Two prediction models for tumor prediction based on logistic regression and BP neural network were proposed in this paper; a sensitivity analysis of risk factors was also conducted. The two protocols will be implemented in the R language and demonstrated with relevant lung cancer data. Additionally, the two models are compared, verifying their accuracy and feasibility. Finally, a function is combined with R language, which can quickly achieve the above two programs. It is set up to obtain the tumor prediction model and the risk factors on the degree of correlation of the size of the disease. This method is convenient and practical and we hope it can be applied in the early discovery of cancer during future medicine.

1. Introduction

In our country, malignant tumor is a well-known cancer, such as lung and breast cancer, and has a high morbidity and mortality rate. It is a great threat to human life. An important research topic in modern medicine includes how to overcome the malignant tumor.
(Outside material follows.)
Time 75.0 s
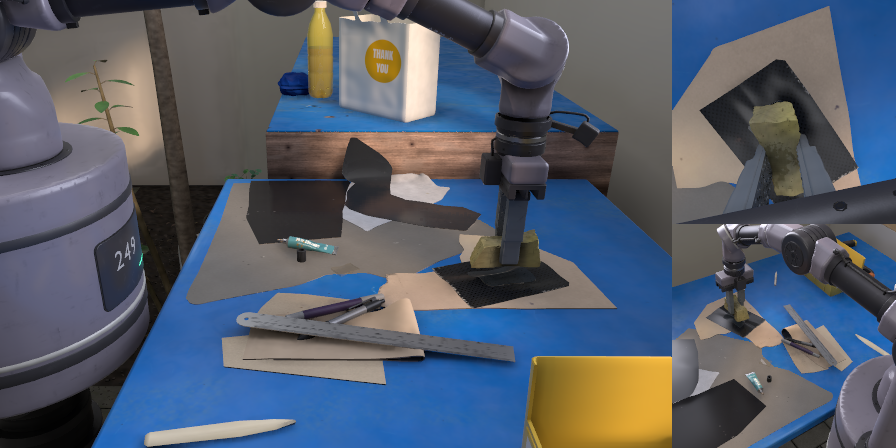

Although there are many cancer prevention and treatment methods, the input level of primary and secondary prevention of the tumor is still not enough. There is the lack of measures of feasible community prevention interventions. Additionally, the current technology for discovering primary cancer is still very scarce. Many cancer patients are diagnosed at the advanced stage, which is the primary reason leading to the high incidence and mortality rates of cancer. Therefore, early detection, early diagnosis, and early treatment are still the primary measures for enhancing the survival rate and reducing the mortality rate of cancer patients.

Thus, the establishment the tumor prediction model is very important. Currently, the establishment of the tumor prediction model has reached some achievements around the world. Among the tumor prediction model, the gray GM (1,1) model, the Cox proportional hazards regression model, the logistic regression model, the artificial neural network model, and their combined application are widely used.

The gray GM (1,1) model was used widely early on and is a system of uncertainty with the implementation of the forecast method. The Gray GM (1,1) model is simple, has no exact conditions for the probability distribution of sample contents, and was used to establish tumor prediction model. The predictive effect is good and the adaptability is strong. It can provide reference for the development of tumor prevention and treatment [Citation1]. Like some prognostic models, the disadvantage is that Gray GM (1,1) cannot individually assess a single patient, and can only stratify risk for specific populations.

The cox proportional hazards regression model is widely used in cancer and other chronic disease prognosis analyses, and the cohort study explored the factors of the disease. The cox proportional hazards regression models have also been used to predict the risk of lung cancer [Citation2]. It is a multivariate analysis method, has a more flexible application, and it cannot consider the survival time distribution. Objects of the observation of the study queue can be sooner or later, but the length of time can be inconsistent and has the ability to use censored data. It is excellent for both group and individual predictive models.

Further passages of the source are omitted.